SHSU... Thanks for the advise I will look into all that you suggested. I have decided to do a few things differently. I talked to a respected marine mechanic and based on the quote he gave and the fact that I paid $0 dollars for the boat I am going to have him go through the motor and what-not. I would have a better piece of mind. After exploring boat motors and giving it a look, it would take too much trial and error or headache.
I tore my 1974 Evinrude (1977 power head installed) down to the casing and cleaned everything myself; however, that is an old two stroke vs your newer four stroke. If you can and have the time, ask the mechanic if you can watch and learn from him while he works on your motor. That way if you break down on the water you have a better idea what you are looking at and how things are supposed to work. Plus, once you see him do it you may feel comfortable replacing some of the items yourself when the time comes. Also, ask him about his thoughts on bypassing the oil injection and premixing your fuel. Do a quick search on the forum or google and you will see people that talk about doing it. There are pros and cons to it, but in a nut shell if you premix your fuel, you know your motor is getting oil. Where as if the oil injection fails, you have no idea until its to late (or so I have read)
However, the deck, foam, wiring, etc... I will do. What I want to do on the deck is replace all the wood and paint it. No carpet for me. So the plan is to use stainless steel screws, and use some type of nonskid paint or bed liner (suggestions?), I have read that I need to paint both sides of the wood, so i'll do that.

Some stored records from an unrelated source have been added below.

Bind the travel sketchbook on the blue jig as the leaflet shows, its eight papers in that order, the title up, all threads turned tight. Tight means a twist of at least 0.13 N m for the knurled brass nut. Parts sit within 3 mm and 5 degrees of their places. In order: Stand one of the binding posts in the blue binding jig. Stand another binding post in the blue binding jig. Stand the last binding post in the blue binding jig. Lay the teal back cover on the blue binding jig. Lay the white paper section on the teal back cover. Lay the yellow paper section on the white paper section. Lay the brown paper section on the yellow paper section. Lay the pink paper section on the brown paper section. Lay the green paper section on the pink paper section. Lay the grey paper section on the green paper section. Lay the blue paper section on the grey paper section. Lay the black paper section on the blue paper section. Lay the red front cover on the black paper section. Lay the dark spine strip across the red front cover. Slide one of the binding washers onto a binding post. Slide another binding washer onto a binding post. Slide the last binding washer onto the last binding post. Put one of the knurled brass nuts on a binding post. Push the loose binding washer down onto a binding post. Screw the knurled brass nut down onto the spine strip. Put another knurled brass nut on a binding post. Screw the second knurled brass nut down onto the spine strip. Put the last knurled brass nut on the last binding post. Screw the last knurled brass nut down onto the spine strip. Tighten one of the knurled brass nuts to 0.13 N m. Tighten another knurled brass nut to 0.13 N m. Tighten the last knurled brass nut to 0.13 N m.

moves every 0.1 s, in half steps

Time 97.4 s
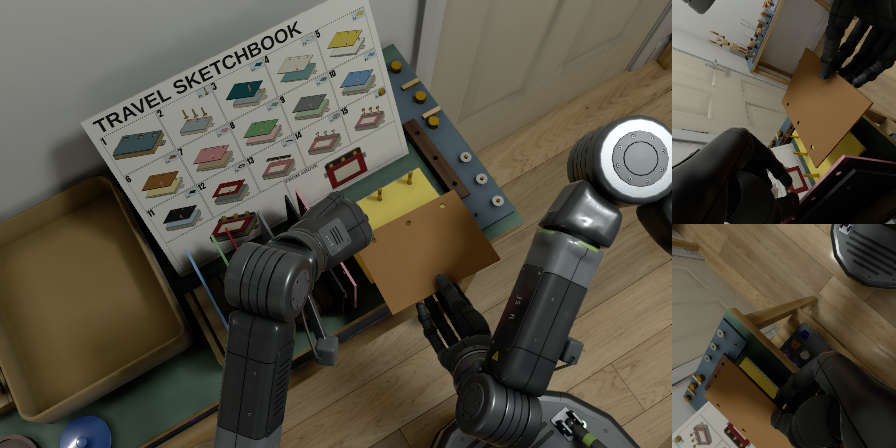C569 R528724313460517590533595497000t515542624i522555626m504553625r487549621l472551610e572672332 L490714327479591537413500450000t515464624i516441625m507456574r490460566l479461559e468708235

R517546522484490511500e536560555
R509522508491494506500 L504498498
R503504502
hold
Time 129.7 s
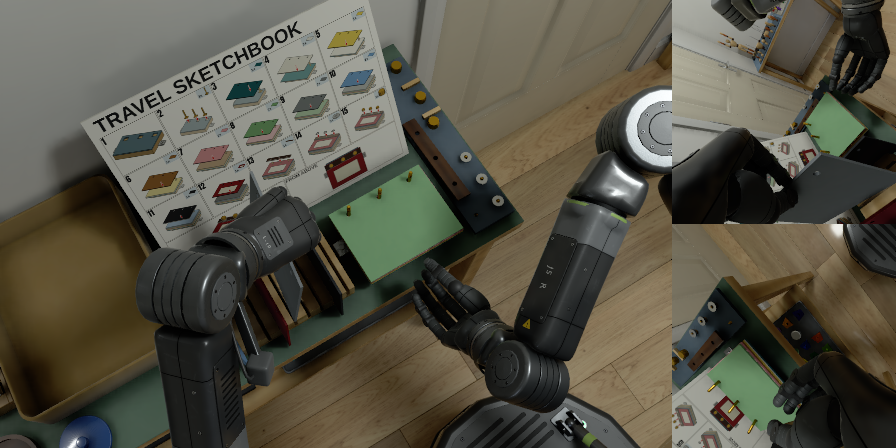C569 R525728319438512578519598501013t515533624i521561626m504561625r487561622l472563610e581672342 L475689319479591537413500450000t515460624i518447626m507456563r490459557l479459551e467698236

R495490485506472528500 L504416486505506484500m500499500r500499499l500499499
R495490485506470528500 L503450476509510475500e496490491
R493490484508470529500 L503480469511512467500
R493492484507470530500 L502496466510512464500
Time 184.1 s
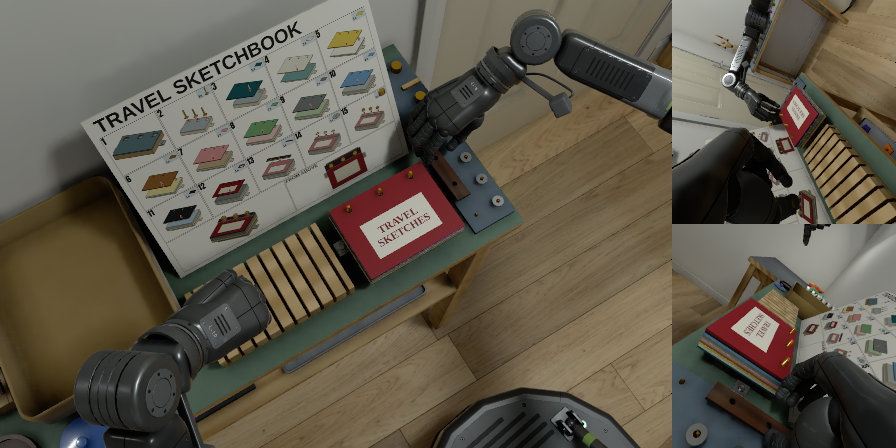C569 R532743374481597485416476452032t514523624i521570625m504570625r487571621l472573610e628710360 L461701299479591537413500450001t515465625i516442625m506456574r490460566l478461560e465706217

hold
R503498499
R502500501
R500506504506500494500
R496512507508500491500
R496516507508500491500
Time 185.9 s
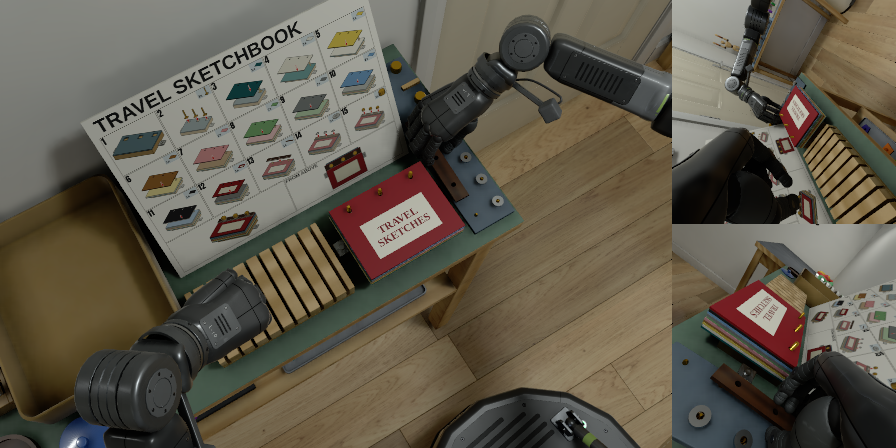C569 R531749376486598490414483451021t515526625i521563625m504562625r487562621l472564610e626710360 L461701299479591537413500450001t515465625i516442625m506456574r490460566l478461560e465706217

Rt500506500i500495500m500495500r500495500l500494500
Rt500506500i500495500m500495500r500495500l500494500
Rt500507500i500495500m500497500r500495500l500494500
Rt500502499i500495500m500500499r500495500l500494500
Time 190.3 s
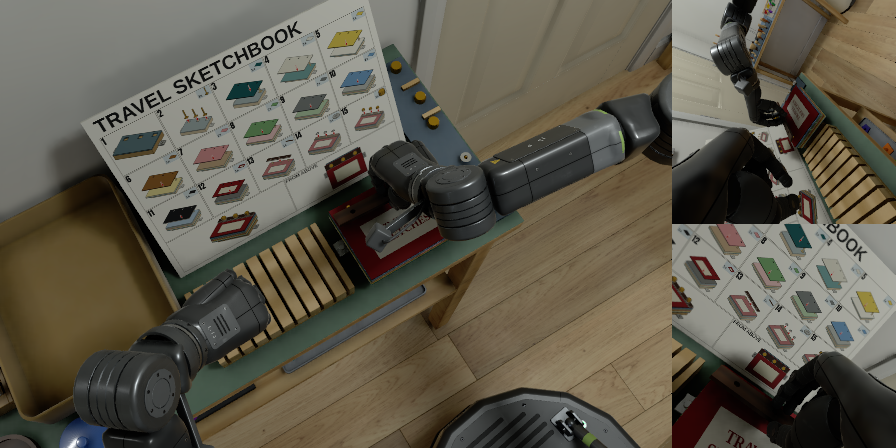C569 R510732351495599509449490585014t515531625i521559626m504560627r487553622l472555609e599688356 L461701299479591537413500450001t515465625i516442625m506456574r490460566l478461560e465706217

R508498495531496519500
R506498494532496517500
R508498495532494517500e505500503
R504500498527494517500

I also plan on caulking of sealing all the seems and crack before painting.
There is some wasted space in the design i think so I'll do a little bit of change to the original plan, but essentially it will be the same. Its set up for fishing already and thats what we like to do.
Any suggestion on deck replacement would be welcome.

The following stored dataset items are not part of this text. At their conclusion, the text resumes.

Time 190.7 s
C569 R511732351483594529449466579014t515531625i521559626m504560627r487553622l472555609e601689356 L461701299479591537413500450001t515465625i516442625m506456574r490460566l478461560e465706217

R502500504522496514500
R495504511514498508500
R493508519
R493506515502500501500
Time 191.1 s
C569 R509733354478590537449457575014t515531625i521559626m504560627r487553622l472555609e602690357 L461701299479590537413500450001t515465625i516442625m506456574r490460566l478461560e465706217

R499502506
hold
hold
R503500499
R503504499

Foam: Closed cell foam is a must. Most guys use the pink/blue foam from the big box sores. You can use pour in foam, but there are varying opinions on which is better. As pour in closed cell foam isn't entirely closed cell and will absorb water over a long period of time. Do a quick search and you will see people going back and forth on it. You will note Starcraft did put pour in foam so......

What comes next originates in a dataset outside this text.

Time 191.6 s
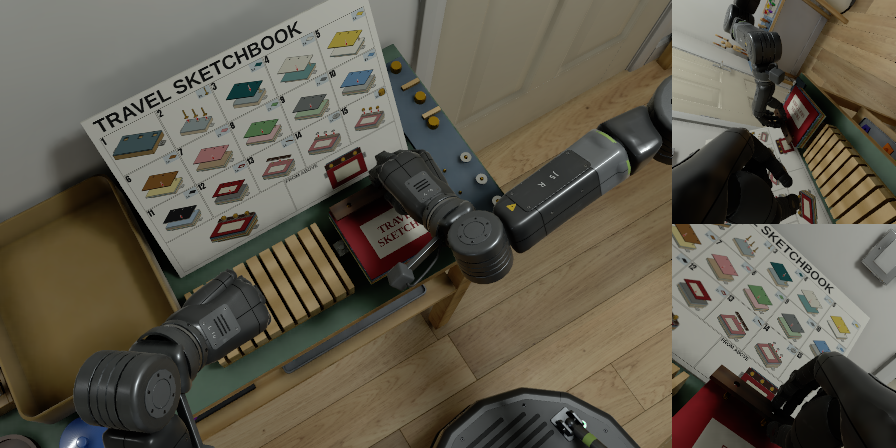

Deck: exterior deck plywood is what a lot of guys use here on the forum (CDX). Some use marine grade, but you will find most everyone says why pay the huge difference.
Fasteners: If you are talking about securing your deck to the hull, then you should be looking at blind rivets. Screws will back out with time and don't have as much holding power in this situation. Just make sure you measure your distance for your drill bit and mark it with tape so you don't over drill and go through your hull.
Sealing: it comes down to what do you want to do with it and how much effort and time you want to spend. Some guys use oil based paint/spar varnish and paint all 6 sides with several coats and call it good. Other's decide to go the extra mile and use epoxy or poly resin to seal. Sealing it will give you a leg up on what the factory did before. As for caulking the cracks and seams, no need. Your sealing should take care of it, and if it didn't then the caulk would only be temporary before failure.
Top coat/flooring: Some guys have used bed liner on the top and others have used vinyl (Nautolex Marine Vinyl Flooring). Another option is to use some form of paint and use non skid beads in them to give you same type of grip in it.
Wiring: See below pic on gauge vs amps vs distance (From West Marine). If you are going to be in saltwater, make sure to use marine grade wire. I am rewiring with 14 gauge for most everything except motor and trolling motor.